BifurcationKit.bifurcationdiagram! — Functionbifurcationdiagram!(F, dF, d2F, d3F, node, level, options; code, usedeflation, kwargs...)
Same as bifurcationdiagram but you pass a previously computed bifurcation diagram node from which you want to further compute the bifurcated branches. It is usually used with node = getBranch(diagram, code) from a previously computed bifurcation diagram.
BifurcationKit.getBranch — FunctiongetBranch(tree, code)
Return the part of the tree (bifurcation diagram) by recursively descending the tree using the Int valued tuple code. For example getBranch(tree, (1,2,3,)) returns tree.child[1].child[2].child[3].
BifurcationKit.getBranchesFromBP — FunctiongetBranchesFromBP(tree, indbif)

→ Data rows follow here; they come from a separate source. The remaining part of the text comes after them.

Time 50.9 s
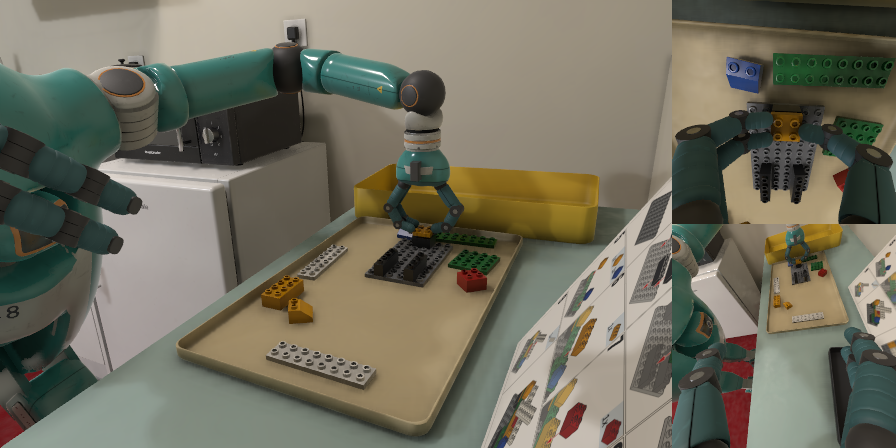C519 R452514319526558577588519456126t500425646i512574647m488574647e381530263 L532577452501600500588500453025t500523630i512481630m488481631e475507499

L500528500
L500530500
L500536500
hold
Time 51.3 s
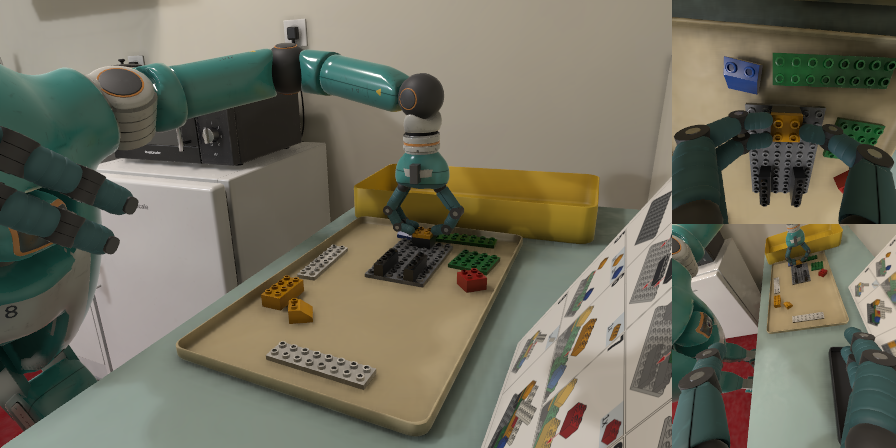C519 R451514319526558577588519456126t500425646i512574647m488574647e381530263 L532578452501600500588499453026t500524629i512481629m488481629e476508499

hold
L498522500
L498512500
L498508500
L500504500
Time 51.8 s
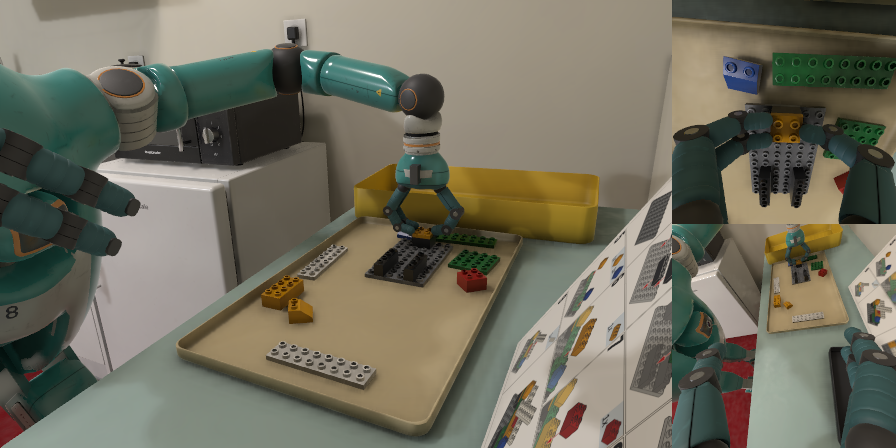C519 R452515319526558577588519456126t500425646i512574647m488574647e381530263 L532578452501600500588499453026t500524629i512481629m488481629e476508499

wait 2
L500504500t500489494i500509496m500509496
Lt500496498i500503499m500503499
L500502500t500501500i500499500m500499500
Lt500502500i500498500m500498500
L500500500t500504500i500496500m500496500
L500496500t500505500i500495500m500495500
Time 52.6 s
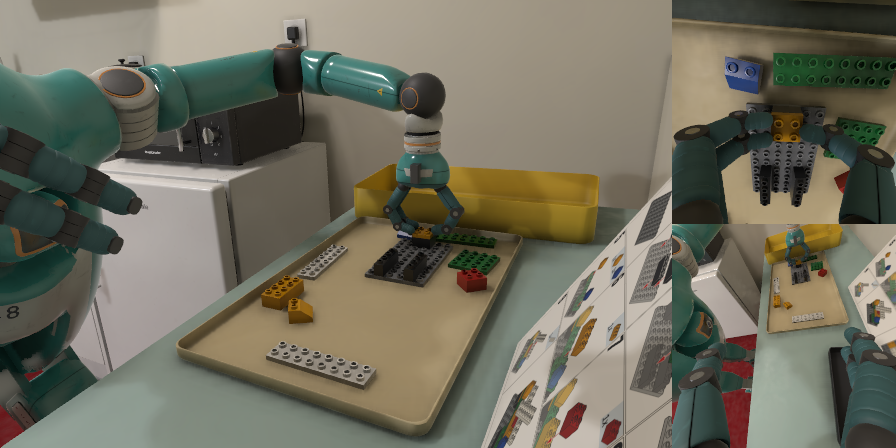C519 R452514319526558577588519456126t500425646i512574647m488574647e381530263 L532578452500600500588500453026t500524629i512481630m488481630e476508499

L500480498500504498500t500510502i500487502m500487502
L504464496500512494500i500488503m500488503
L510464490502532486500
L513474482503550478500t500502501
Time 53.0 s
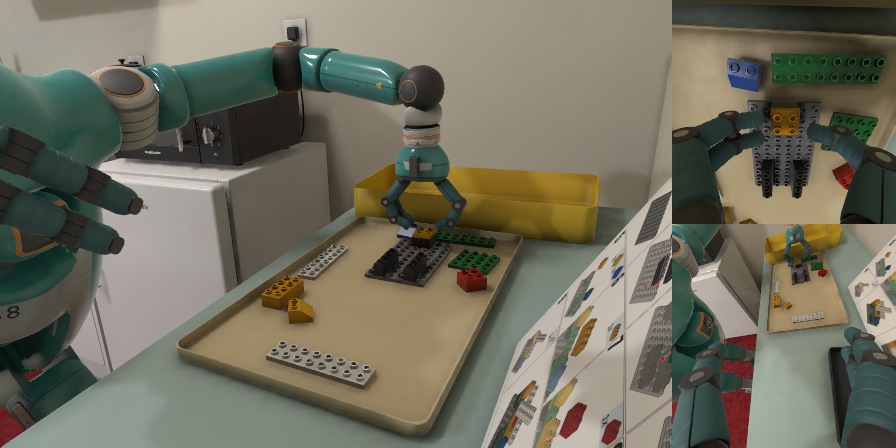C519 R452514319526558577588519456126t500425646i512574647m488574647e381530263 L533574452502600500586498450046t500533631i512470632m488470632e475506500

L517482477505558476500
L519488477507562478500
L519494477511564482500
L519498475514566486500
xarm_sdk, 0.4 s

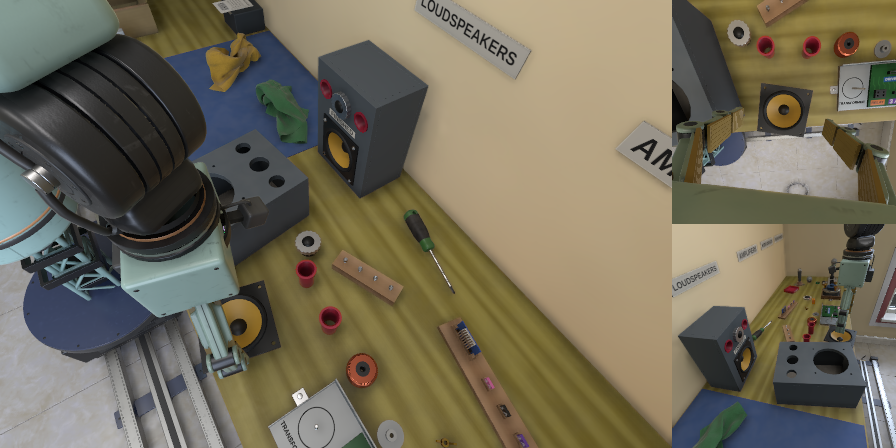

Return the part of the tree corresponding to the indbith-th bifurcation point on the root branch.
Utils for periodic orbits
BifurcationKit.getPeriod — FunctiongetPeriod(sh, x)
getPeriod(sh, x, par)
Compute the period of the periodic orbit associated to x.
getPeriod(psh, x_bar, par)
Compute the period of the periodic orbit associated to x_bar.
getPeriod(prob, x, p)
Compute the period of the periodic orbit associated to x.
BifurcationKit.getAmplitude — FunctiongetAmplitude(prob, x, p; ratio)
Compute the amplitude of the periodic orbit associated to x. The keyword argument ratio = 1 is used as follows. If length(x) = ratio * n, the call returns the amplitude over x[1:n].
getAmplitude(prob, x, p; ratio)
Compute the amplitude of the periodic orbit associated to x. The keyword argument ratio = 1 is used as follows. If length(x) = 1 + ratio * n, the call returns the amplitude over x[1:n].
BifurcationKit.getMaximum — FunctiongetMaximum(prob, x, p; ratio)
Compute the maximum of the periodic orbit associated to x. The keyword argument ratio = 1 is used as follows. If length(x) = ratio * n, the call returns the amplitude over x[1:n].
getMaximum(prob, x, p; ratio)
Compute the maximum of the periodic orbit associated to x. The keyword argument ratio = 1 is used as follows. If length(x) = 1 + ratio * n, the call returns the amplitude over x[1:n].